Her yağmurda ağlıyorum
Oluşturulma Tarihi: Aralık 31, 2010 00:00

Geçen yıl eylül ayında İstanbul’da yaşanan sel felaketinde 8 kadın işçinin bir minibüste yaşamını yitirmesiyle 3.5 ayını hapiste geçiren Pameks’in patronu Cevdet Karahasanoğlu, her yağmur yağdığında ağladığını, ağır bir travma yaşadığını belirterek, “Bu trajedi içinde trajedi, çok acı bir olay. Keşke ölen ben olsaydım” dedi.

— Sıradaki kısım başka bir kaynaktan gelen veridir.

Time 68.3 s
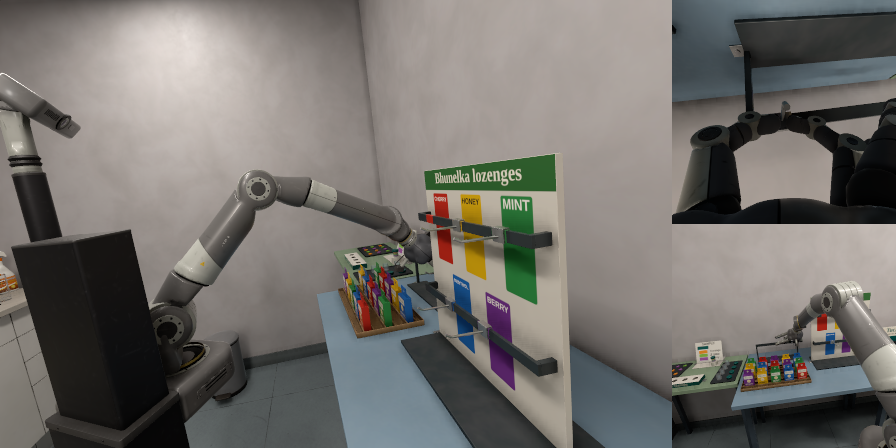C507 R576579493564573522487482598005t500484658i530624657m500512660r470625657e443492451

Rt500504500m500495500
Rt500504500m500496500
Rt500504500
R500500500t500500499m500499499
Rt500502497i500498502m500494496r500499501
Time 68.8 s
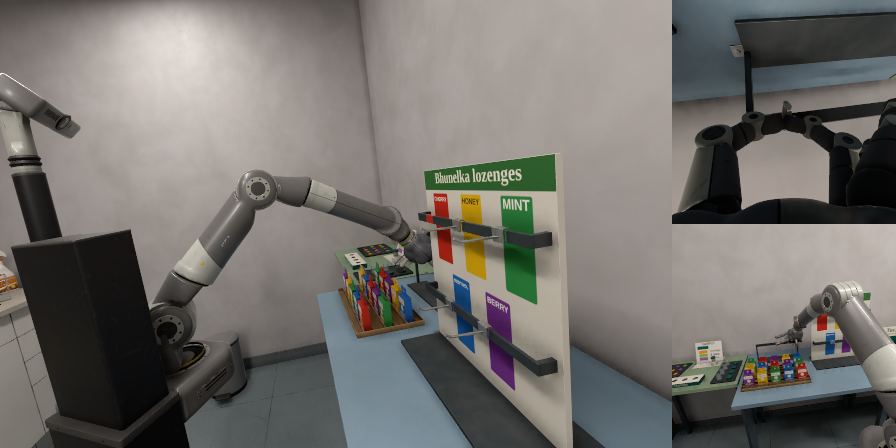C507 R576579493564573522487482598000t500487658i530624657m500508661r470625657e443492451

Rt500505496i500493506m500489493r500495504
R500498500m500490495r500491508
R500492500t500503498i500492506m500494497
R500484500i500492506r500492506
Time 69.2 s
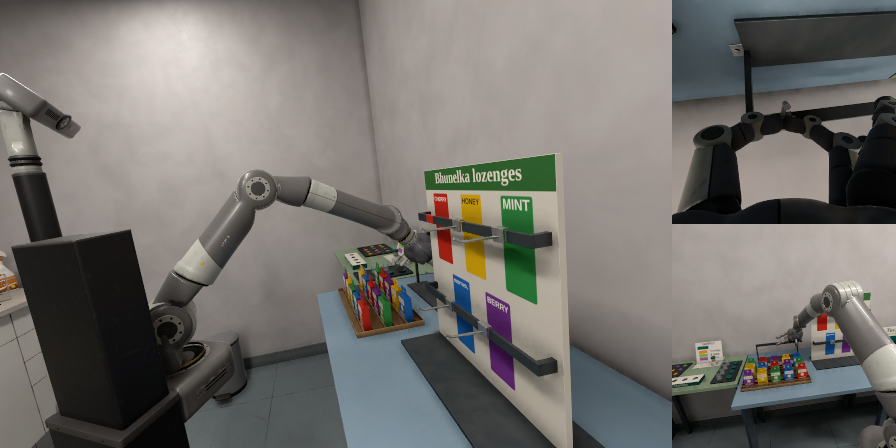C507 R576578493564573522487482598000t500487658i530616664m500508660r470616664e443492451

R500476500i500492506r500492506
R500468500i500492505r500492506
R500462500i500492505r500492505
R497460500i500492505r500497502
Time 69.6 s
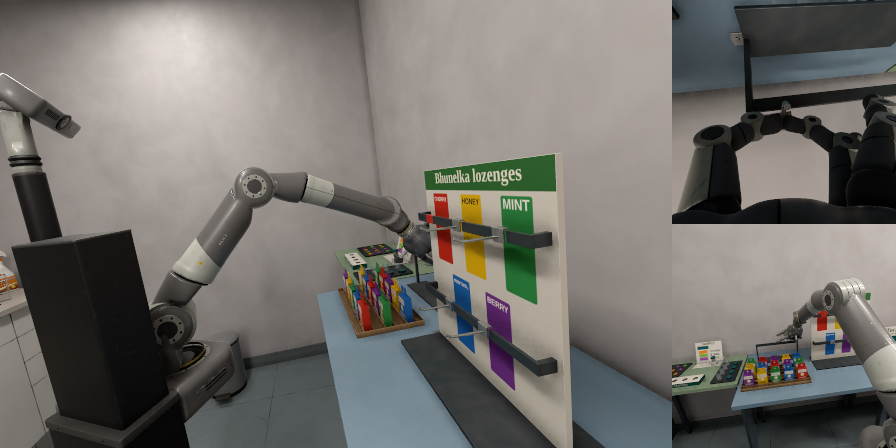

BENJAMIN Button’un Tuhaf Hikayesi’nde “Bazen olanlar kaza mı yoksa tasarlanmış mıdır bilemezsiniz” der. Benjamin, biricik aşkı Daisy’yi büyük tutkusu danstan uzaklaştıran trafik kazası için söyler bunu. Çünkü, onlarca bileşen bir araya gelmiş ve o saniye Daisy yola çıktığında taksi ona çarpmıştır. Filmin bu sahnesini Pameks’in sahibi Cevdet Karahasanoğlu hatırlattı. 09.09.2009’da İstanbul 32 kişinin hayatını kaybettiği sel felaketini yaşamış, Pameks’in 8 kadın işçisi de yolcu taşımaya uygun olmayan bir minibüste boğularak ölmüştü. Memur bir babanın oğluyken işadamı olan, sel felaketi sonrası 3.5 ayını hasiphanede geçiren Cevdet Karahasanoğlu içini döktü.

Bütün sellere ağlıyorum

Olayla ilgili pek çok rapor var ama siz ne diyorsunuz?

- Bu öyle bir olay ki engellemesi, karşı durması mümkün değil. Bir dakika geç ya da erken gelse minibüs bu felaket olmayacak. Hava yağışlı diye minibüs çalışanları mahalle arasında dolaşıp topluyor. Üç kadın çaprazımızdaki Opet’ten biniyor. Araba içeriye giriyor ve sel suları duvarı yıkıp bir anda 2.70 metre yüksekliğe ulaşıyor. Büyük bir trajedi. Trajedi içinde trajedi. Hiçbir şey eskisi gibi olmayacak. Kayıplar geri gelmeyecek.

Eskisi gibi olmayan neler var?
- Her gün 4-5 kez hava durumunu kontrol ediyorum. TV, gazete, internet sitesi onlarca yerli-yabancı kaynaktan havaya bakıyorum. Hiç yağmur yağmasın istiyorum. Tüylerim diken diken oluyor. Üzülüyorum. Ağlıyorum. “Keşke ben öleydim” diyorum. Geçmeyen bir travma bu. O kadar büyük bir felaketti ki... Artık dünyanın neresinde bir sel felaketi olsa kendimi ağlarken buluyorum.

Mahşer yeri gibiydi

Siz o gün işe geldiğinizde nasıl bir manzarayla karşılaştınız?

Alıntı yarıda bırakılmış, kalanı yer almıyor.